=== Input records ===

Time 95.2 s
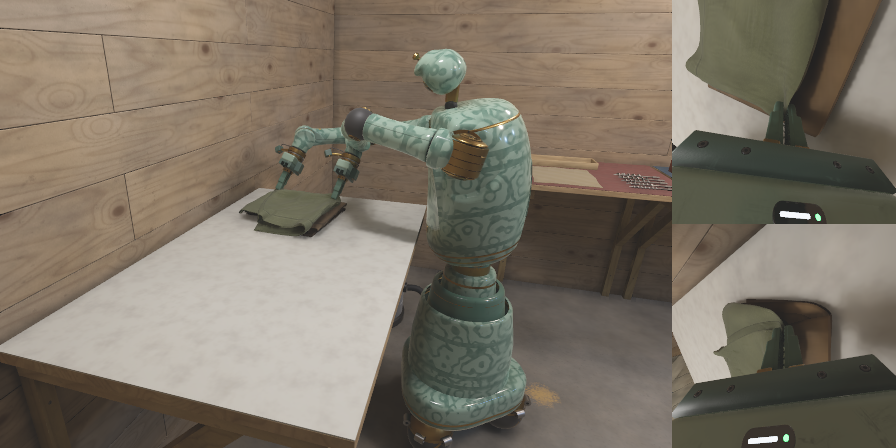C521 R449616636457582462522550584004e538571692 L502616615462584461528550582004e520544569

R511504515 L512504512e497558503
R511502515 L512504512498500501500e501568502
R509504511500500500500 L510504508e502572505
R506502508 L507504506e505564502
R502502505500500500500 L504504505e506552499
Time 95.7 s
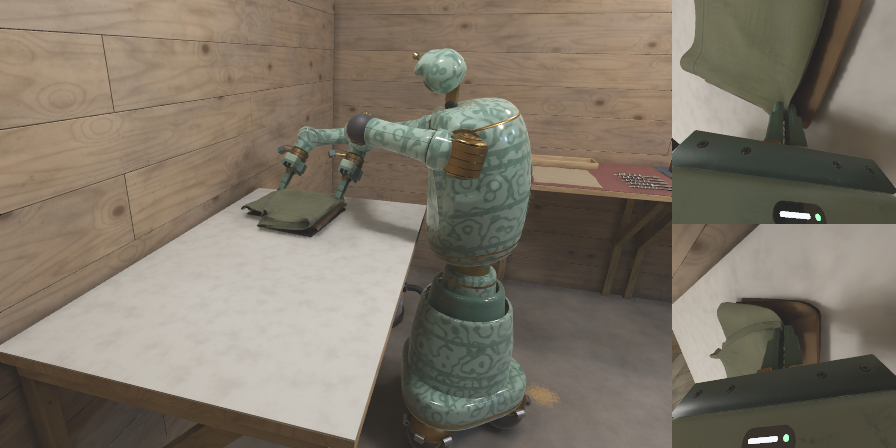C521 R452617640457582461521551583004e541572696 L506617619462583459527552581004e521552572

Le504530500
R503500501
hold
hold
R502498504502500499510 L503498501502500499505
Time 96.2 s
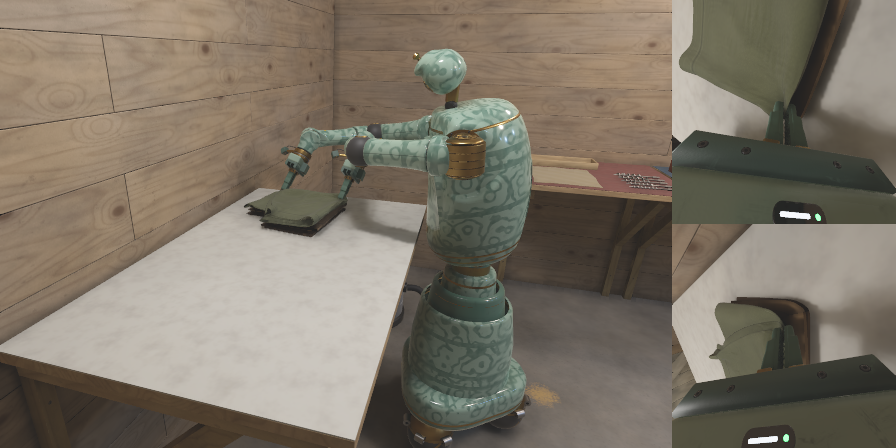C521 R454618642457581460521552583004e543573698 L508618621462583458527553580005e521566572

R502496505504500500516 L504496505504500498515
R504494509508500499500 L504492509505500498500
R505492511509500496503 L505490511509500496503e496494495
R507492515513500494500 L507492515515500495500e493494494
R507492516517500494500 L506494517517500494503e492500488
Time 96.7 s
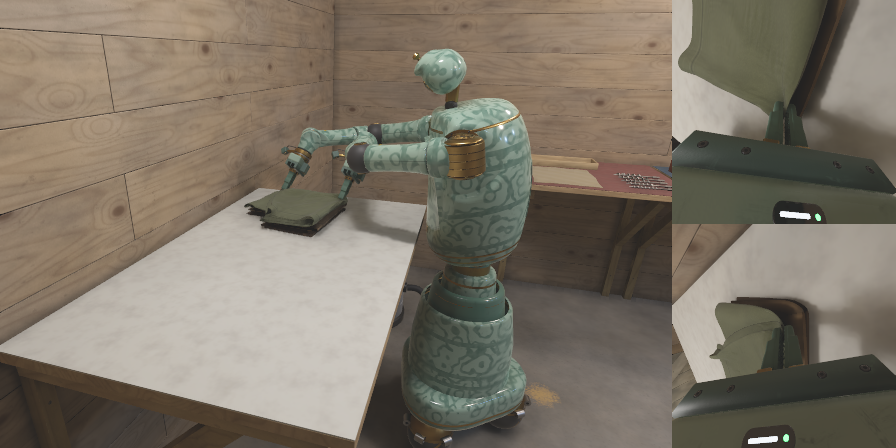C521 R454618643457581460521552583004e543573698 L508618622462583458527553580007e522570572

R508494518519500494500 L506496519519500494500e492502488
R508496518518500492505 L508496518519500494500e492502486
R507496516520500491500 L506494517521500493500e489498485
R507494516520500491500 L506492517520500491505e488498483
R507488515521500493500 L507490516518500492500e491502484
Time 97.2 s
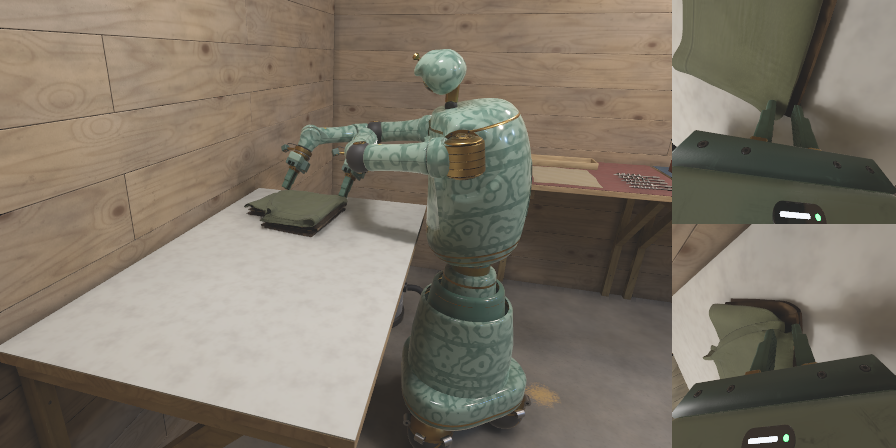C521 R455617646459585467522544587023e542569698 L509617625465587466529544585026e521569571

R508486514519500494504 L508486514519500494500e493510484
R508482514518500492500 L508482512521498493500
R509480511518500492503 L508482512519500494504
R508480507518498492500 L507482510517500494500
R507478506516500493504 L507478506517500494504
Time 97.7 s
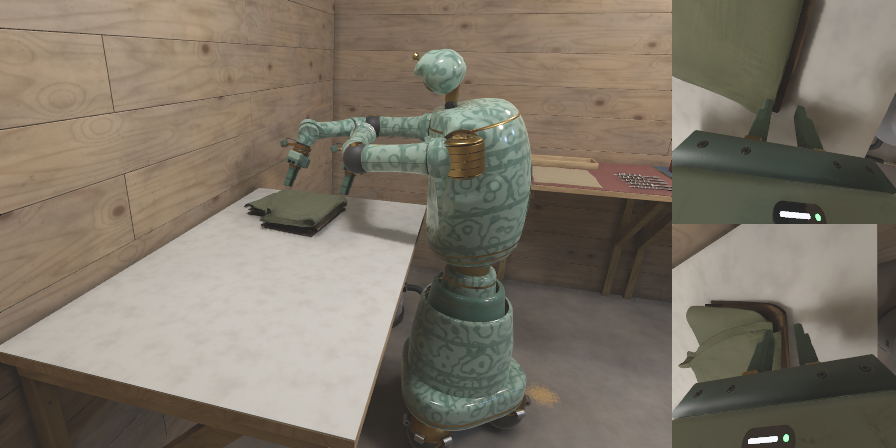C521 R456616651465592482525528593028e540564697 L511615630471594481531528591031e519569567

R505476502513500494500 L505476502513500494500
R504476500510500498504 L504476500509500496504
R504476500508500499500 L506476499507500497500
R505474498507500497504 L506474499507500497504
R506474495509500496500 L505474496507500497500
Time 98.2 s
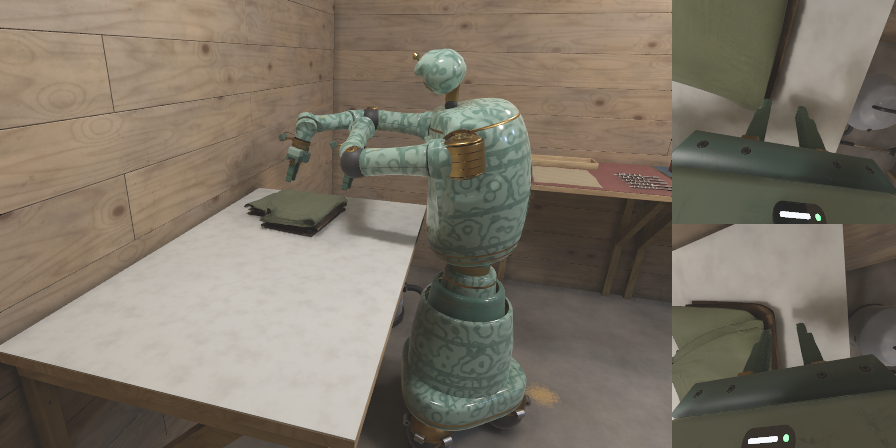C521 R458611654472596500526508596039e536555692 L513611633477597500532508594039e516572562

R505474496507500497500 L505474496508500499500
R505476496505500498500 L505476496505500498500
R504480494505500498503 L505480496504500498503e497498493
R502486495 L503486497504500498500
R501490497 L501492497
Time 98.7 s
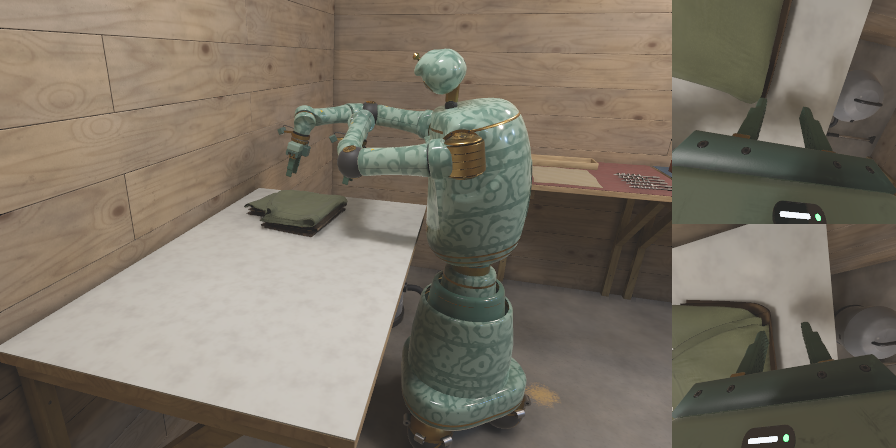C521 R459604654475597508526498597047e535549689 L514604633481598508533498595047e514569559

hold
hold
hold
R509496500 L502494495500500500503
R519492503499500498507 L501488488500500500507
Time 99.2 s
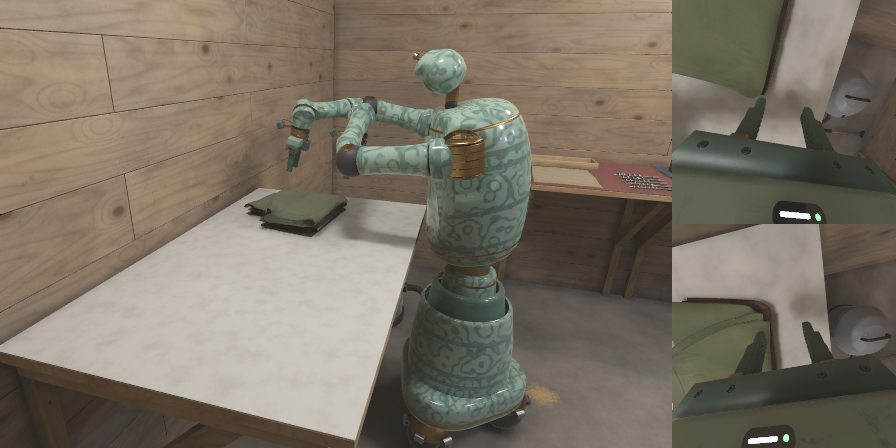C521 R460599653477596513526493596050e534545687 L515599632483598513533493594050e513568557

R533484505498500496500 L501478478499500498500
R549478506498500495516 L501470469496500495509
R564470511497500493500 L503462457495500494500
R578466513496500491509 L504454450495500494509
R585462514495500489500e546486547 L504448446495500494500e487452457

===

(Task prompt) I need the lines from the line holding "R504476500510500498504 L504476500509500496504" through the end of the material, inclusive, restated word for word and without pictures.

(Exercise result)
R504476500510500498504 L504476500509500496504
R504476500508500499500 L506476499507500497500
R505474498507500497504 L506474499507500497504
R506474495509500496500 L505474496507500497500
Time 98.2 s
C521 R458611654472596500526508596039e536555692 L513611633477597500532508594039e516572562

R505474496507500497500 L505474496508500499500
R505476496505500498500 L505476496505500498500
R504480494505500498503 L505480496504500498503e497498493
R502486495 L503486497504500498500
R501490497 L501492497
Time 98.7 s
C521 R459604654475597508526498597047e535549689 L514604633481598508533498595047e514569559

hold
hold
hold
R509496500 L502494495500500500503
R519492503499500498507 L501488488500500500507
Time 99.2 s
C521 R460599653477596513526493596050e534545687 L515599632483598513533493594050e513568557

R533484505498500496500 L501478478499500498500
R549478506498500495516 L501470469496500495509
R564470511497500493500 L503462457495500494500
R578466513496500491509 L504454450495500494509
R585462514495500489500e546486547 L504448446495500494500e487452457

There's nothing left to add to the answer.